15. L’application du coefficient d’imperméabilisation au terrain d’assiette du projet, d’une superficie de 1 119 m², impose une surface de pleine terre d’au moins 335,7 m². Il ressort des pièces du dossier, en particulier du plan de masse intitulé « surfaces après projet », que le projet, outre la construction du garage et du préau, vise à transformer plusieurs espaces couverts de gravier en pelouses afin de porter la surface de pleine terre à 355 m², correspondant à un coefficient d’imperméabilisation de l’ordre de 0,680. Mme A… soutient que la nouvelle surface imperméabilisée de 54,50 m2 crée par la construction projetée, ajoutée à la surface imperméabilisée initiale de 749 m2, induit une surface imperméabilisée totale de 803,5 m2 et un coefficient d’imperméabilisation de 0,718 après mise en œuvre du projet. Toutefois, par ce calcul, elle omet de tenir compte de la transformation, dans le projet, de certains espaces couverts de gravier en pelouse. Également, si elle affirme que la surface d’accès au parking et au garage, soit une surface de 119 m2, a été prise en compte pour moitié dans le calcul de la surface de pleine terre, cette allégation n’est aucunement corroborée par les pièces du dossier, le plan précité faisant au contraire apparaître que la surface de pleine terre de 355 m² n’inclut pas ces accès. Par suite, le moyen tiré de la méconnaissance de l’article UB13 du plan local d’urbanisme est infondé et doit être écarté.

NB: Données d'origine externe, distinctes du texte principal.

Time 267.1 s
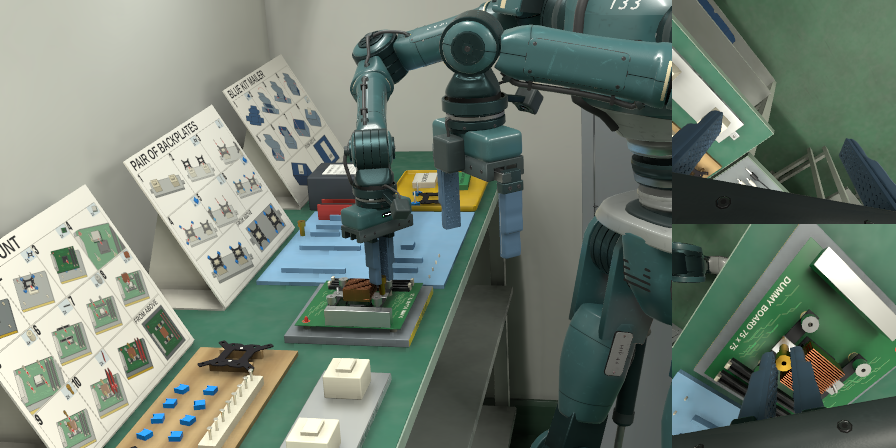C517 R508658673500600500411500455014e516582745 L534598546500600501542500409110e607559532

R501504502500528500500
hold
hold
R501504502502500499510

16. Il résulte de tout ce qui précède, sans qu’il soit besoin d’examiner la fin de non-recevoir opposée à la demande de Mme A…, que cette dernière n’est pas fondée à soutenir que c’est à tort que, par le jugement attaqué, le tribunal administratif de Pau a rejeté cette demande.
Sur les frais du litige :
17. Les dispositions de l’article L. 761-1 du code de justice administrative font obstacle à ce que soit mise à la charge de la commune de Bidart, qui n’est pas la partie perdante dans la présente instance, la somme que Mme A… demande au titre des frais exposés par elle et non compris dans les dépens. Il y a lieu, en revanche, de faire application de ces dispositions et de mettre à la charge de la requérante une somme de 1 000 euros à verser à la commune de Bidart et une somme de 1 000 euros à verser à la société DVA au titre des frais exposés et non compris dans les dépens.
DECIDE :
Article 1er :
La requête de Mme A… est rejetée.
Article 2 :
Mme A… versera à la commune de Bidart et la société DVA une somme de 1 000 euros chacune en application de l’article L. 761-1 du code de justice administrative.
Article 3 :
Le présent arrêt sera notifié à Mme B… A…, à la commune de Bidart et à la SARL DVA.
Délibéré après l’audience du 14 octobre à laquelle siégeaient :
Mme Beuve Dupuy, présidente-rapporteure,
M. Ellie, premier conseiller,
M. Henriot, conseiller.
Rendu public par mise à disposition au greffe le 4 novembre 2025.
L’assesseur le plus ancien,
S. ELLIE
La présidente-rapporteure,
MP. BEUVE DUPUY
Le greffier,
C. PELLETIER
La République mande et ordonne au ministre de l’intérieur, et à tous commissaires de justice à ce requis, en ce qui concerne les voies de droit commun contre les parties privées, de pourvoir à l’exécution du présent arrêt.